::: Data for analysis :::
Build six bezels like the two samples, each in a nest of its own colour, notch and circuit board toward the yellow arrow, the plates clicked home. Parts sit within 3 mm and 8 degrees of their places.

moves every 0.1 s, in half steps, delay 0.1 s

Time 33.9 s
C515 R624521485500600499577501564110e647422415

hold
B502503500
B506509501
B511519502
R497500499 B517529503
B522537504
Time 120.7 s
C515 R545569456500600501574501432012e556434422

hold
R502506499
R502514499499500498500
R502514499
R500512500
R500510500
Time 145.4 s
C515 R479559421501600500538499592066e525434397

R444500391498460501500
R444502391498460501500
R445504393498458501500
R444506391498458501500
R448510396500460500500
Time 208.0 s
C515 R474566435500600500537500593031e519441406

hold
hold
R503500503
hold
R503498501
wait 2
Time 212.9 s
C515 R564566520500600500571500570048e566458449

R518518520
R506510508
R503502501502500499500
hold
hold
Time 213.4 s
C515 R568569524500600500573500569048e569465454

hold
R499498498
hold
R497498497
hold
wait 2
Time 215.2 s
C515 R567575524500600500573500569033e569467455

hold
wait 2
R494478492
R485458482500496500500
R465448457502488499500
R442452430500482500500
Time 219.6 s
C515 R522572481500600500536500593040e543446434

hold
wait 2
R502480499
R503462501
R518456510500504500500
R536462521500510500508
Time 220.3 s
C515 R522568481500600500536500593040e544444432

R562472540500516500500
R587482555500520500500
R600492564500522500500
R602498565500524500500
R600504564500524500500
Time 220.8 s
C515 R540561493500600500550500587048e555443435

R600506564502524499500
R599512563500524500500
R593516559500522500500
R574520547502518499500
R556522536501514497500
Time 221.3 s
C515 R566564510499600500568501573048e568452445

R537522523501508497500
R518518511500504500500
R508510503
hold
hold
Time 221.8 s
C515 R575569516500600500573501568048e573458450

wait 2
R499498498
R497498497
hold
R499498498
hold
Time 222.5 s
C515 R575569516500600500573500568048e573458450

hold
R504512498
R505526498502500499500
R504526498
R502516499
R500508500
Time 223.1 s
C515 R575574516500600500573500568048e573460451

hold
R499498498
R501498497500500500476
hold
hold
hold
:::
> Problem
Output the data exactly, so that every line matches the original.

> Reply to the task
Build six bezels like the two samples, each in a nest of its own colour, notch and circuit board toward the yellow arrow, the plates clicked home. Parts sit within 3 mm and 8 degrees of their places.

moves every 0.1 s, in half steps, delay 0.1 s

Time 33.9 s
C515 R624521485500600499577501564110e647422415

hold
B502503500
B506509501
B511519502
R497500499 B517529503
B522537504
Time 120.7 s
C515 R545569456500600501574501432012e556434422

hold
R502506499
R502514499499500498500
R502514499
R500512500
R500510500
Time 145.4 s
C515 R479559421501600500538499592066e525434397

R444500391498460501500
R444502391498460501500
R445504393498458501500
R444506391498458501500
R448510396500460500500
Time 208.0 s
C515 R474566435500600500537500593031e519441406

hold
hold
R503500503
hold
R503498501
wait 2
Time 212.9 s
C515 R564566520500600500571500570048e566458449

R518518520
R506510508
R503502501502500499500
hold
hold
Time 213.4 s
C515 R568569524500600500573500569048e569465454

hold
R499498498
hold
R497498497
hold
wait 2
Time 215.2 s
C515 R567575524500600500573500569033e569467455

hold
wait 2
R494478492
R485458482500496500500
R465448457502488499500
R442452430500482500500
Time 219.6 s
C515 R522572481500600500536500593040e543446434

hold
wait 2
R502480499
R503462501
R518456510500504500500
R536462521500510500508
Time 220.3 s
C515 R522568481500600500536500593040e544444432

R562472540500516500500
R587482555500520500500
R600492564500522500500
R602498565500524500500
R600504564500524500500
Time 220.8 s
C515 R540561493500600500550500587048e555443435

R600506564502524499500
R599512563500524500500
R593516559500522500500
R574520547502518499500
R556522536501514497500
Time 221.3 s
C515 R566564510499600500568501573048e568452445

R537522523501508497500
R518518511500504500500
R508510503
hold
hold
Time 221.8 s
C515 R575569516500600500573501568048e573458450

wait 2
R499498498
R497498497
hold
R499498498
hold
Time 222.5 s
C515 R575569516500600500573500568048e573458450

hold
R504512498
R505526498502500499500
R504526498
R502516499
R500508500
Time 223.1 s
C515 R575574516500600500573500568048e573460451

hold
R499498498
R501498497500500500476
hold
hold
hold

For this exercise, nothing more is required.